Back to Claves for K491. This is another nuanced collaboration - congenial and affectionate and founded again on chamber intimacies as well as more boldly expressed gestures. The highlight is the slow movement with beautifully rounded Haskil tone and with the bassoonist strongly to the fore a real sense of narrative linearity. There’s real drama in the finale as well – note once more those pert wind statements and the conductor’s sympathetic direction.

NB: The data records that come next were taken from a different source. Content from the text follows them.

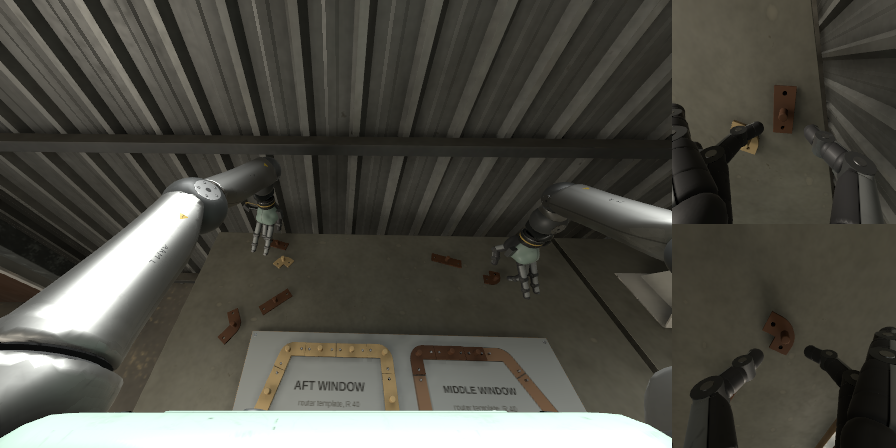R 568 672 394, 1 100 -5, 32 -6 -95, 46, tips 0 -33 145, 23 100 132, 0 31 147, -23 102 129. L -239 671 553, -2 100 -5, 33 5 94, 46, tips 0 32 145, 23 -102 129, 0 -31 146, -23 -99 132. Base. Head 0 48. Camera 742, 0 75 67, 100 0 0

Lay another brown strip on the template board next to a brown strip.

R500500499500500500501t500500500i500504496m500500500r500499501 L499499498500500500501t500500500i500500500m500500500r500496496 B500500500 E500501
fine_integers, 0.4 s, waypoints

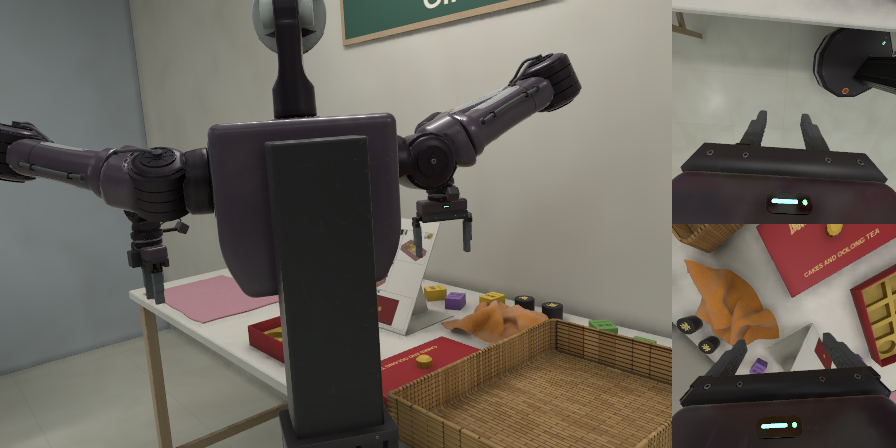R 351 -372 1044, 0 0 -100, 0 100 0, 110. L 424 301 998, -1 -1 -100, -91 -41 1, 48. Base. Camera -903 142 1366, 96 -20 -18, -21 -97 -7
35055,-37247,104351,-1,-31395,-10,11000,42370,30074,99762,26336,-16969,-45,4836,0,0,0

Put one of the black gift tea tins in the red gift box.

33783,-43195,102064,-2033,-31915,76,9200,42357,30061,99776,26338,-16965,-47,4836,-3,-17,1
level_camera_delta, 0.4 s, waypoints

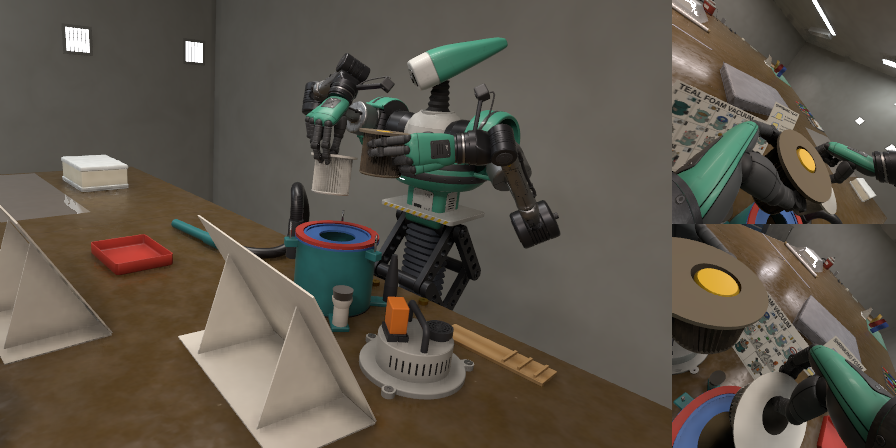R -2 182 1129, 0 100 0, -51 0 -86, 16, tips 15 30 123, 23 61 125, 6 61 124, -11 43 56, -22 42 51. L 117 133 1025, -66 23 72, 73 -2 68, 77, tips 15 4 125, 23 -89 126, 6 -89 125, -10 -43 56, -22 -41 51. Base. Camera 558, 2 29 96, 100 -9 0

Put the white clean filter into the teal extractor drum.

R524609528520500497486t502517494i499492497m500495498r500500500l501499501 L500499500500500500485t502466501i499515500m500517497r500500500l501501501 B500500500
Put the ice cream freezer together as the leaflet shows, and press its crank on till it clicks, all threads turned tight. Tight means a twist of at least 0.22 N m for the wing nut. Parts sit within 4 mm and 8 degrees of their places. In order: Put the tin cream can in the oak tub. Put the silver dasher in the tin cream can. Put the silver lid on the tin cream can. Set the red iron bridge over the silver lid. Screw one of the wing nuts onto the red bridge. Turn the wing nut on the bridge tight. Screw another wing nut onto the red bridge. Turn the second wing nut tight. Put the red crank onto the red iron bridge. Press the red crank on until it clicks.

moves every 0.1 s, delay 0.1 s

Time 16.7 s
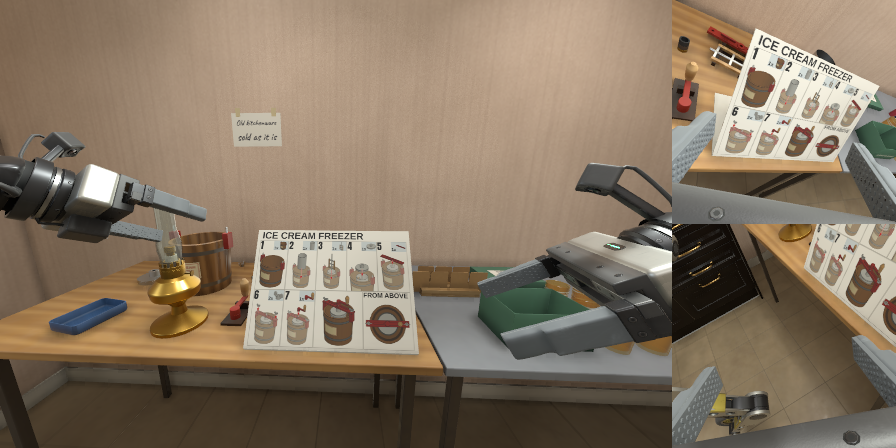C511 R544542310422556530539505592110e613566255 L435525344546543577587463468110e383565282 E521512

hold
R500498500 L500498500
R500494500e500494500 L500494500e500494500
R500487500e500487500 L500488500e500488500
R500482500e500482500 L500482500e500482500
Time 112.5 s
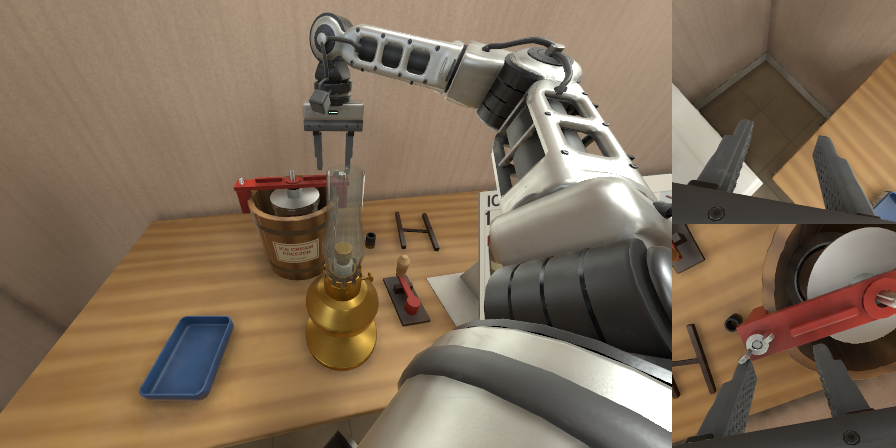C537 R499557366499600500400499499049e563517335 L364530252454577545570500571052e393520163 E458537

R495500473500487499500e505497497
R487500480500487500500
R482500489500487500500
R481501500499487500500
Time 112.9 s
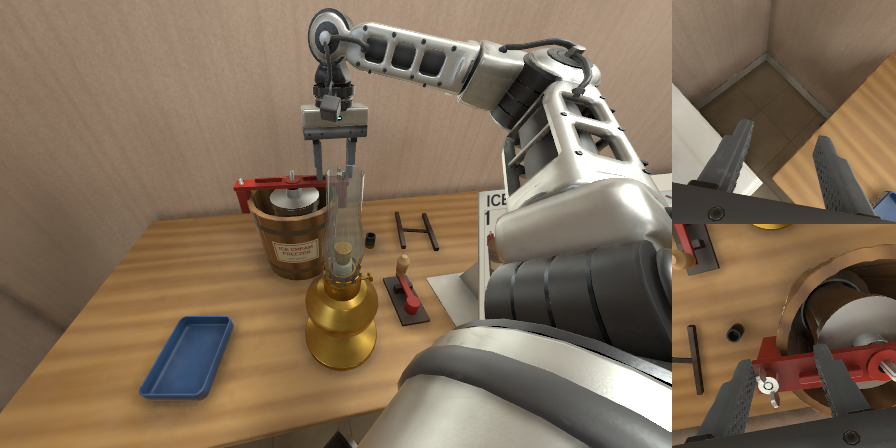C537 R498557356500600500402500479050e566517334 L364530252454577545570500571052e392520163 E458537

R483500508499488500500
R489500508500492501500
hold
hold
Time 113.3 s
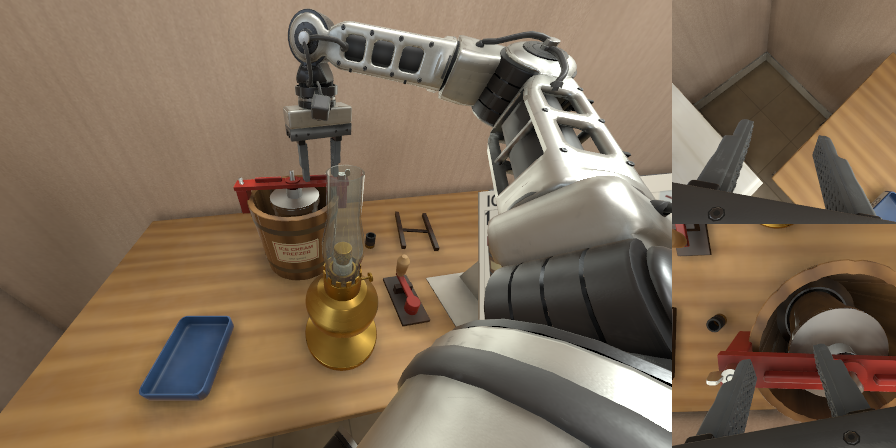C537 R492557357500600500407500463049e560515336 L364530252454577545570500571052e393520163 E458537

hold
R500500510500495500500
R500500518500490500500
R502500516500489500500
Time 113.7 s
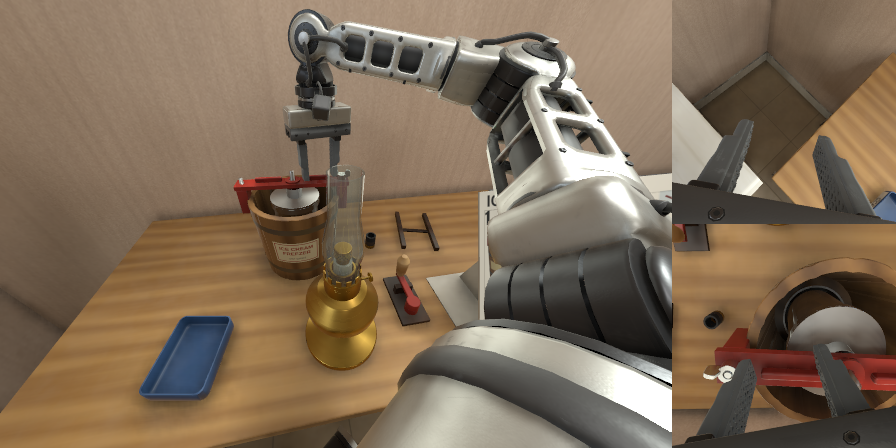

And so finally back to Tahra for their Philharmonia-Karajan performance. The winds here are in highly characteristic Philharmonia form. Karajan spins his gravely smooth legato but proves to be a pliant and almost deferential conductor for Haskil. Incidentally I believe that this is the concert attended by Tatiana Nikolaeva who came to hear Karajan but left having wept at Haskil’s playing, the Russian pianist referring to Haskil as  “the best Mozart player.” Certainly the playing is often beautiful and highly refined, the slow movement most obviously, though it’s perhaps a touch heavy in the finale from time to time.
There is no shortage of live Haskil material as the duplication here shows. Both discs offer real virtues – the consonant intimacy of the meeting with Desarzens contrasts with the more mixed Tahra brace. All though are vivid and warm examples of her playing. The Claves is the more reflective and successful, the Tahra the more provoking.